= David C. Lewis (physician) =

American physician (1935–2020)

David C. Lewis (May 19, 1935 – December 2, 2020) was Professor Emeritus of Medicine and Community Health and the Donald G. Millar Distinguished Professor of Alcohol and Addiction Studies at Brown University.

He was Chairman of the Board of Directors of the United States' National Council on Alcoholism and Drug Dependence. He served on the Executive Committee and was former Executive Director of the Association for Medical Education and Research in Substance Abuse, and was the founder and a member of the Board of Directors of Physicians and Lawyers for National Drug Policy.

==Background==
Lewis earned his bachelor's degree magna cum laude from Brown University in 1957 and his medical degree at Harvard University in 1961. He specialized in internal medicine and later in treatment of alcoholism and addiction to other drugs.

He entered the field of addictions while an internal medicine resident at Boston's Beth Israel Hospital, where he collaborated with famed Harvard psychiatrist Norman Zinberg on seminal work on heroin addiction (Zinberg & Lewis, 1964; Lewis & Zinberg, 1964). He later served from 1963-1964 as a health policy advisor to Cleveland mayor Dennis Kucinich and became a leading advocate for legalization of heroin maintenance programs (Lewis, 1964). From 1972 through 1979 he directed the Washingtonian Center for Addictions. He became Associate Clinical Professor of Medicine at Harvard Medical School in 1975. In 1976 he joined the Brown University faculty as an Associate Professor of Medicine and director of the Program in Alcoholism and Drug Abuse. He was named the Donald G. Millar Distinguished Scholar in Alcoholism Studies at Brown University in 1979 and chaired the Department of Community Health from 1981 through 1986. In 1982, he founded the Brown University Center for Alcohol and Addiction Studies and was designated the Donald G. Millar Distinguished Professor of Alcohol and Addiction Studies as well as Professor of Medicine and Community Health. He directed the alcohol studies center for 18 years prior to his retirement. From 1990 through 1991 he was Scholar-in-Residence in the National Academy of Sciences-Institute of Medicine in Washington, DC.

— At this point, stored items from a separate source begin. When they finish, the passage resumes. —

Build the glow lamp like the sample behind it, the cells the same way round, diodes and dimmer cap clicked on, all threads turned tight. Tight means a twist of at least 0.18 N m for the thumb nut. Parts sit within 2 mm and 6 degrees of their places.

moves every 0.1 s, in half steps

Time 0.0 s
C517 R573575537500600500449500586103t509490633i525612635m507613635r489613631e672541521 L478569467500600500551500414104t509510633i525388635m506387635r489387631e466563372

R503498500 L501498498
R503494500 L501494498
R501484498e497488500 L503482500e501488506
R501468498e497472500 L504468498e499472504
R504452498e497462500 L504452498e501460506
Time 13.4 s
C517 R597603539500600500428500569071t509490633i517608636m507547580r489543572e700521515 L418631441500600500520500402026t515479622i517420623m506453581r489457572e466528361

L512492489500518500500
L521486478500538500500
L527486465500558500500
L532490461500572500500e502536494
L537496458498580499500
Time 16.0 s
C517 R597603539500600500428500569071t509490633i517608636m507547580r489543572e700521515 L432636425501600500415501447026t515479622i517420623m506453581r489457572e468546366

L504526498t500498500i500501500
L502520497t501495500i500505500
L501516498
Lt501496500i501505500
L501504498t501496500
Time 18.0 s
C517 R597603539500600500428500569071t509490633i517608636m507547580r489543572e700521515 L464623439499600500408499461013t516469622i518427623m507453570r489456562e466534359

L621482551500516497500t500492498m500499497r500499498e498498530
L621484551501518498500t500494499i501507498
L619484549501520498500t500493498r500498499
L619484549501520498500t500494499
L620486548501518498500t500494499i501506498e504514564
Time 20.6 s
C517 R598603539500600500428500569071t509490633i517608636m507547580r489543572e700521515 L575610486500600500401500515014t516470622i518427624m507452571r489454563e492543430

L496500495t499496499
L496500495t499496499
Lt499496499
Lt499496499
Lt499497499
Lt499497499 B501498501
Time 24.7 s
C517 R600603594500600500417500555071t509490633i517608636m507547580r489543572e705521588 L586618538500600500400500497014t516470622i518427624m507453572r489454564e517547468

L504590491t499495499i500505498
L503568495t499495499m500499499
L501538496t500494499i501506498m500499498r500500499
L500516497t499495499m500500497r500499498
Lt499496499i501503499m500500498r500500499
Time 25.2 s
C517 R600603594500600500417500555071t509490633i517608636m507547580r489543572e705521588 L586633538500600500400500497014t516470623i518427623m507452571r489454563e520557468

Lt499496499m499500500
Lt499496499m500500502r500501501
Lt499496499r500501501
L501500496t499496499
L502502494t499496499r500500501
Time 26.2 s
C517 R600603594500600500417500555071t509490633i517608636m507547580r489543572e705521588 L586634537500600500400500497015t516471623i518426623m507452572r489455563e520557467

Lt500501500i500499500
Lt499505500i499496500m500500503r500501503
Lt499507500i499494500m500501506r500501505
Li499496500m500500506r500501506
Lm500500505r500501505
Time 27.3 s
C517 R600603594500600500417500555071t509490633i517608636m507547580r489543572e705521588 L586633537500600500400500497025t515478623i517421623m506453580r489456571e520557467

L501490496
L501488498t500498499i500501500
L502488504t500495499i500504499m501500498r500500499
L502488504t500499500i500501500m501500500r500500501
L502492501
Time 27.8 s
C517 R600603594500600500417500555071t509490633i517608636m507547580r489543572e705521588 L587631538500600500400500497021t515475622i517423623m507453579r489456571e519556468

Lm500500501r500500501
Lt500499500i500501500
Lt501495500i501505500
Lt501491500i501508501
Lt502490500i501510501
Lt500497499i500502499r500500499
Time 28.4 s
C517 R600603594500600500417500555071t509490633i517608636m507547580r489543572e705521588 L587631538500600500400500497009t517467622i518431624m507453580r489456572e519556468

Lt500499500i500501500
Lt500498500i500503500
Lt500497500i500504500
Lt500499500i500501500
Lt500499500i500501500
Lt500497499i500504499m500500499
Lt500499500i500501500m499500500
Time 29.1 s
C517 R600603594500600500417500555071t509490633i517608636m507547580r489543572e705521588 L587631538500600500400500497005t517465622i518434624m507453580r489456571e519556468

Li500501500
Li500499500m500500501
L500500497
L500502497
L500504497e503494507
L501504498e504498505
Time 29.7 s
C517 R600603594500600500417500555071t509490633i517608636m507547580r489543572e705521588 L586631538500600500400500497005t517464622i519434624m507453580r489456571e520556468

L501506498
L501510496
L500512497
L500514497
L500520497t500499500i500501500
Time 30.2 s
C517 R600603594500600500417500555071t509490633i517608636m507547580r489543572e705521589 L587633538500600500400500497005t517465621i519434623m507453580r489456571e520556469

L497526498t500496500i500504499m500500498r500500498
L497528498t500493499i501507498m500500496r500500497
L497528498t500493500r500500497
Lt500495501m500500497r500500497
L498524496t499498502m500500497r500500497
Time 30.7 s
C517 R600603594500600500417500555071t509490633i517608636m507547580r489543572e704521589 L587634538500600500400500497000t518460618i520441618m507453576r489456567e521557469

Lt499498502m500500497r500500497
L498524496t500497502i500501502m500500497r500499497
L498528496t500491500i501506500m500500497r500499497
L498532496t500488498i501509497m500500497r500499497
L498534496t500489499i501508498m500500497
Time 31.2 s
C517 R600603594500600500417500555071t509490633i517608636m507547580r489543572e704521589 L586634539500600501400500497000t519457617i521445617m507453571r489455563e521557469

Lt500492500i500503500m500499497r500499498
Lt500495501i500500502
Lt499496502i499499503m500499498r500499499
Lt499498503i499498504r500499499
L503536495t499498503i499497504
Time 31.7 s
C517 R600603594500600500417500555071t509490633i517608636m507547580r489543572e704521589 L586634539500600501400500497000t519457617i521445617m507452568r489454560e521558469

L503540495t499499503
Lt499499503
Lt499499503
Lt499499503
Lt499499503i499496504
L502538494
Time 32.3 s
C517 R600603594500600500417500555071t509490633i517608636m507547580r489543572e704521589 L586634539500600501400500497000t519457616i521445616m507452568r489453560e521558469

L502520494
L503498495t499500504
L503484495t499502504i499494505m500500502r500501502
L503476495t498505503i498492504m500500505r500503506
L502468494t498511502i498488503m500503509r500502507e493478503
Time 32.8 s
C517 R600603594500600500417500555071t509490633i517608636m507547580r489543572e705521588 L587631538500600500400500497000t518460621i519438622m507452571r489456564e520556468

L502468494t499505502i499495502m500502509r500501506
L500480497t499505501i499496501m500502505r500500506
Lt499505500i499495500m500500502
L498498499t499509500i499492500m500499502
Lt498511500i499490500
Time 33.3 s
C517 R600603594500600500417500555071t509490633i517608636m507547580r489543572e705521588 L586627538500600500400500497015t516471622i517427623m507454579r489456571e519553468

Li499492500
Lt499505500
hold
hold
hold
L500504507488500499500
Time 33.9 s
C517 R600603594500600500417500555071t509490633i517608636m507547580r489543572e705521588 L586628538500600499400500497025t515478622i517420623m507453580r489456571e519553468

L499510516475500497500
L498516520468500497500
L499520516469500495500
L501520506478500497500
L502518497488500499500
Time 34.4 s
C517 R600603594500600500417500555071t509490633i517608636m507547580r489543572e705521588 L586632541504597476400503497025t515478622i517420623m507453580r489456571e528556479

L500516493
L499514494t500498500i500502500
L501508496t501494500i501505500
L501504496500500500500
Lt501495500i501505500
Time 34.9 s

In 1976, Lewis was one of the founders of the Association for Medical Education and Research in Substance Abuse (AMERSA). He served as President of AMERSA from 1983 through 1985 and became Executive Editor of AMERSA's peer-reviewed, quarterly journal Substance Abuse in 1984. From 1986 through 1995 he was director of AMERSA's National Office, which was located at Brown University.

Lewis and David Duncan, in a presentation at the 1996 annual meeting of the American Public Health Association, proposed that an alliance of health professionals could best bring about major reform of America's national drug policies. In 1997, he convened a meeting of 37 of the nation's leading physicians which adopted a policy statement declaring the "war on drugs" to be a failed approach and calling for adoption of an approach to drug abuse based on prevention and treatment rather than law enforcement. The group of physician leaders incorporated as Physician Leadership on National Drug Policy (PLNDP), with Lewis as its Project Director from 1997 through 2003. In 2004, the organization expanded its membership to include a number of leaders of the legal profession and became Physicians and Lawyers for National Drug Policy. Dr. Lewis continued to serve on PLNDP's Board of Directors. Lewis has been a leading spokesperson for harm reduction (Lewis, Duncan & Clifford, 1997) and for the perspective that sees addiction as being a chronic disease like any other (Lewis, 1994; McLellan, Lewis, O'Brien, & Kleber, 2000).

In 1996 Lewis delivered the Norman E. Zinberg Memorial Lecture at Cambridge Hospital/Harvard Medical School. He received the American Medical Association's Education and Research Foundation Award in 1997 for outstanding contributions and leadership in championing the inclusion of alcohol and other drug problems into the mainstream of medical practice and medical education. He received the Distinguished Contributions in the Addictions award from Harvard Medical School in 2002, and in 2004 he received the John P. McGovern Award and Lectureship from the American Society of Addiction Medicine for his contributions to the treatment of addictive disorders.

Despite the fame, Lewis still loved teaching the best. He died on December 2, 2020, aged 85.